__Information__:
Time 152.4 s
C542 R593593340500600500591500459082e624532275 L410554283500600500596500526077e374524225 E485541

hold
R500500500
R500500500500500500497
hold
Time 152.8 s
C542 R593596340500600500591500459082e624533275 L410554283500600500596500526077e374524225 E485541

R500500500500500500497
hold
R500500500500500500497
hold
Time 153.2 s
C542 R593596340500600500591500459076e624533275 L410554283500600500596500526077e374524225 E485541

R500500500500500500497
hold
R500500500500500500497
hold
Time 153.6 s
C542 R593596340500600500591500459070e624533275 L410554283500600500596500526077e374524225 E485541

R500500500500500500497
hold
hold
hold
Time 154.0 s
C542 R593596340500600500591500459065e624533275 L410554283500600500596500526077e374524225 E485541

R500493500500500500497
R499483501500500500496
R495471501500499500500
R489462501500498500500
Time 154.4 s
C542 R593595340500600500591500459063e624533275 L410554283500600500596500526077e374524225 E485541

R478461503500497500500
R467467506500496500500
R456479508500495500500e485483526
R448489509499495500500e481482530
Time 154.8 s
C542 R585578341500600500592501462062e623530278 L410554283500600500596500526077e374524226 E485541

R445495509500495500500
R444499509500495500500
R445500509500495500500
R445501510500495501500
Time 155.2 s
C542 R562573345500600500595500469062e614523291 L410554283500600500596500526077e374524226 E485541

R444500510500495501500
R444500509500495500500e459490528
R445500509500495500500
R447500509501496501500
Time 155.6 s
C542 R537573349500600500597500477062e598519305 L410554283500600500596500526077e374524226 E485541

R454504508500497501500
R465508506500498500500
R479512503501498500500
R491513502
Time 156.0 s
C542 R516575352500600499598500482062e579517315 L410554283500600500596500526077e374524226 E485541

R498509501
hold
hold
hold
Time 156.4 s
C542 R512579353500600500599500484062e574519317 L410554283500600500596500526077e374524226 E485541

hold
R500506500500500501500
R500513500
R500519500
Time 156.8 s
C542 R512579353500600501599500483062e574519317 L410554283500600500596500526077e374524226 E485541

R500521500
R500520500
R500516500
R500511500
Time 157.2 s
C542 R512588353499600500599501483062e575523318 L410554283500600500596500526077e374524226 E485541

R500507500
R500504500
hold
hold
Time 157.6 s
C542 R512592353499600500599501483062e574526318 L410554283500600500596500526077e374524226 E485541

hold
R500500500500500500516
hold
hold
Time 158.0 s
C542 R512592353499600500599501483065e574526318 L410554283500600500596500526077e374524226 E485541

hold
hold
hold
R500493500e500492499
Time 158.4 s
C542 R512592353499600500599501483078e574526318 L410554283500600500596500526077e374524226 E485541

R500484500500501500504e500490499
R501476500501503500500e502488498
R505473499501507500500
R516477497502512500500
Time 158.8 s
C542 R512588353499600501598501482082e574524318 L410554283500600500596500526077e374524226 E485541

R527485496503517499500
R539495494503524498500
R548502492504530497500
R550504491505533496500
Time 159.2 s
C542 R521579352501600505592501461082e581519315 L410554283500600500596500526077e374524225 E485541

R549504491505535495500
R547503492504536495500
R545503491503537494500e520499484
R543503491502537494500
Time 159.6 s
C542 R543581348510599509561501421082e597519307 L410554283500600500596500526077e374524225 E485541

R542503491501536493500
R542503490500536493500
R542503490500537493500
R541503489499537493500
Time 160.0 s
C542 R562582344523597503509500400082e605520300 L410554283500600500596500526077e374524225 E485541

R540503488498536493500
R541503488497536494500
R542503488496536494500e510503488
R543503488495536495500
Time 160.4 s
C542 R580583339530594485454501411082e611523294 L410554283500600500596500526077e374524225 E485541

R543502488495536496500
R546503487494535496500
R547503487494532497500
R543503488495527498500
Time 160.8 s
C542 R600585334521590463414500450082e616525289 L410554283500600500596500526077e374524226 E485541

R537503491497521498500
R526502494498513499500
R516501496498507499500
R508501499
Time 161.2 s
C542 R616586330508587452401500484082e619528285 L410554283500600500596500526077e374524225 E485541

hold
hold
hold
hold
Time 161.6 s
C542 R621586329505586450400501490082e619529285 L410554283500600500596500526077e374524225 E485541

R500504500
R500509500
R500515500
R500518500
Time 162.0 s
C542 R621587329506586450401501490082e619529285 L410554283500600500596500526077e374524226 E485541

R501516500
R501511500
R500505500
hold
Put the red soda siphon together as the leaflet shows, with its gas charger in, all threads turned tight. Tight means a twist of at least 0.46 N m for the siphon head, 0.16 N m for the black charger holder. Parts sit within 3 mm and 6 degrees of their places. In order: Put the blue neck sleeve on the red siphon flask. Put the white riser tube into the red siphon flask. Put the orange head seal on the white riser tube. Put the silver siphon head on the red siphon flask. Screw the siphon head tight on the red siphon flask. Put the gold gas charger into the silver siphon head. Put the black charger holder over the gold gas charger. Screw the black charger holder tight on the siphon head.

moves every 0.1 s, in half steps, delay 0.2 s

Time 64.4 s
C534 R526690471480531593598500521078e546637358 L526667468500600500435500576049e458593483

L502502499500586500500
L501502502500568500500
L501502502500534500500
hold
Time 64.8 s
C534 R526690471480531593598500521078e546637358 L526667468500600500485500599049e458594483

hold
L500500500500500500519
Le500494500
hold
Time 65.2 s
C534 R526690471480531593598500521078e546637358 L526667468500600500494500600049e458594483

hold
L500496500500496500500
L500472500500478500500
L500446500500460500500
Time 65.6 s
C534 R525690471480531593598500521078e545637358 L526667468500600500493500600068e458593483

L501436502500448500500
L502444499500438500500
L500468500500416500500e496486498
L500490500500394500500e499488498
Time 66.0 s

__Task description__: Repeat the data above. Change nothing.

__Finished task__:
Time 152.4 s
C542 R593593340500600500591500459082e624532275 L410554283500600500596500526077e374524225 E485541

hold
R500500500
R500500500500500500497
hold
Time 152.8 s
C542 R593596340500600500591500459082e624533275 L410554283500600500596500526077e374524225 E485541

R500500500500500500497
hold
R500500500500500500497
hold
Time 153.2 s
C542 R593596340500600500591500459076e624533275 L410554283500600500596500526077e374524225 E485541

R500500500500500500497
hold
R500500500500500500497
hold
Time 153.6 s
C542 R593596340500600500591500459070e624533275 L410554283500600500596500526077e374524225 E485541

R500500500500500500497
hold
hold
hold
Time 154.0 s
C542 R593596340500600500591500459065e624533275 L410554283500600500596500526077e374524225 E485541

R500493500500500500497
R499483501500500500496
R495471501500499500500
R489462501500498500500
Time 154.4 s
C542 R593595340500600500591500459063e624533275 L410554283500600500596500526077e374524225 E485541

R478461503500497500500
R467467506500496500500
R456479508500495500500e485483526
R448489509499495500500e481482530
Time 154.8 s
C542 R585578341500600500592501462062e623530278 L410554283500600500596500526077e374524226 E485541

R445495509500495500500
R444499509500495500500
R445500509500495500500
R445501510500495501500
Time 155.2 s
C542 R562573345500600500595500469062e614523291 L410554283500600500596500526077e374524226 E485541

R444500510500495501500
R444500509500495500500e459490528
R445500509500495500500
R447500509501496501500
Time 155.6 s
C542 R537573349500600500597500477062e598519305 L410554283500600500596500526077e374524226 E485541

R454504508500497501500
R465508506500498500500
R479512503501498500500
R491513502
Time 156.0 s
C542 R516575352500600499598500482062e579517315 L410554283500600500596500526077e374524226 E485541

R498509501
hold
hold
hold
Time 156.4 s
C542 R512579353500600500599500484062e574519317 L410554283500600500596500526077e374524226 E485541

hold
R500506500500500501500
R500513500
R500519500
Time 156.8 s
C542 R512579353500600501599500483062e574519317 L410554283500600500596500526077e374524226 E485541

R500521500
R500520500
R500516500
R500511500
Time 157.2 s
C542 R512588353499600500599501483062e575523318 L410554283500600500596500526077e374524226 E485541

R500507500
R500504500
hold
hold
Time 157.6 s
C542 R512592353499600500599501483062e574526318 L410554283500600500596500526077e374524226 E485541

hold
R500500500500500500516
hold
hold
Time 158.0 s
C542 R512592353499600500599501483065e574526318 L410554283500600500596500526077e374524226 E485541

hold
hold
hold
R500493500e500492499
Time 158.4 s
C542 R512592353499600500599501483078e574526318 L410554283500600500596500526077e374524226 E485541

R500484500500501500504e500490499
R501476500501503500500e502488498
R505473499501507500500
R516477497502512500500
Time 158.8 s
C542 R512588353499600501598501482082e574524318 L410554283500600500596500526077e374524226 E485541

R527485496503517499500
R539495494503524498500
R548502492504530497500
R550504491505533496500
Time 159.2 s
C542 R521579352501600505592501461082e581519315 L410554283500600500596500526077e374524225 E485541

R549504491505535495500
R547503492504536495500
R545503491503537494500e520499484
R543503491502537494500
Time 159.6 s
C542 R543581348510599509561501421082e597519307 L410554283500600500596500526077e374524225 E485541

R542503491501536493500
R542503490500536493500
R542503490500537493500
R541503489499537493500
Time 160.0 s
C542 R562582344523597503509500400082e605520300 L410554283500600500596500526077e374524225 E485541

R540503488498536493500
R541503488497536494500
R542503488496536494500e510503488
R543503488495536495500
Time 160.4 s
C542 R580583339530594485454501411082e611523294 L410554283500600500596500526077e374524225 E485541

R543502488495536496500
R546503487494535496500
R547503487494532497500
R543503488495527498500
Time 160.8 s
C542 R600585334521590463414500450082e616525289 L410554283500600500596500526077e374524226 E485541

R537503491497521498500
R526502494498513499500
R516501496498507499500
R508501499
Time 161.2 s
C542 R616586330508587452401500484082e619528285 L410554283500600500596500526077e374524225 E485541

hold
hold
hold
hold
Time 161.6 s
C542 R621586329505586450400501490082e619529285 L410554283500600500596500526077e374524225 E485541

R500504500
R500509500
R500515500
R500518500
Time 162.0 s
C542 R621587329506586450401501490082e619529285 L410554283500600500596500526077e374524226 E485541

R501516500
R501511500
R500505500
hold
Put the red soda siphon together as the leaflet shows, with its gas charger in, all threads turned tight. Tight means a twist of at least 0.46 N m for the siphon head, 0.16 N m for the black charger holder. Parts sit within 3 mm and 6 degrees of their places. In order: Put the blue neck sleeve on the red siphon flask. Put the white riser tube into the red siphon flask. Put the orange head seal on the white riser tube. Put the silver siphon head on the red siphon flask. Screw the siphon head tight on the red siphon flask. Put the gold gas charger into the silver siphon head. Put the black charger holder over the gold gas charger. Screw the black charger holder tight on the siphon head.

moves every 0.1 s, in half steps, delay 0.2 s

Time 64.4 s
C534 R526690471480531593598500521078e546637358 L526667468500600500435500576049e458593483

L502502499500586500500
L501502502500568500500
L501502502500534500500
hold
Time 64.8 s
C534 R526690471480531593598500521078e546637358 L526667468500600500485500599049e458594483

hold
L500500500500500500519
Le500494500
hold
Time 65.2 s
C534 R526690471480531593598500521078e546637358 L526667468500600500494500600049e458594483

hold
L500496500500496500500
L500472500500478500500
L500446500500460500500
Time 65.6 s
C534 R525690471480531593598500521078e545637358 L526667468500600500493500600068e458593483

L501436502500448500500
L502444499500438500500
L500468500500416500500e496486498
L500490500500394500500e499488498
Time 66.0 s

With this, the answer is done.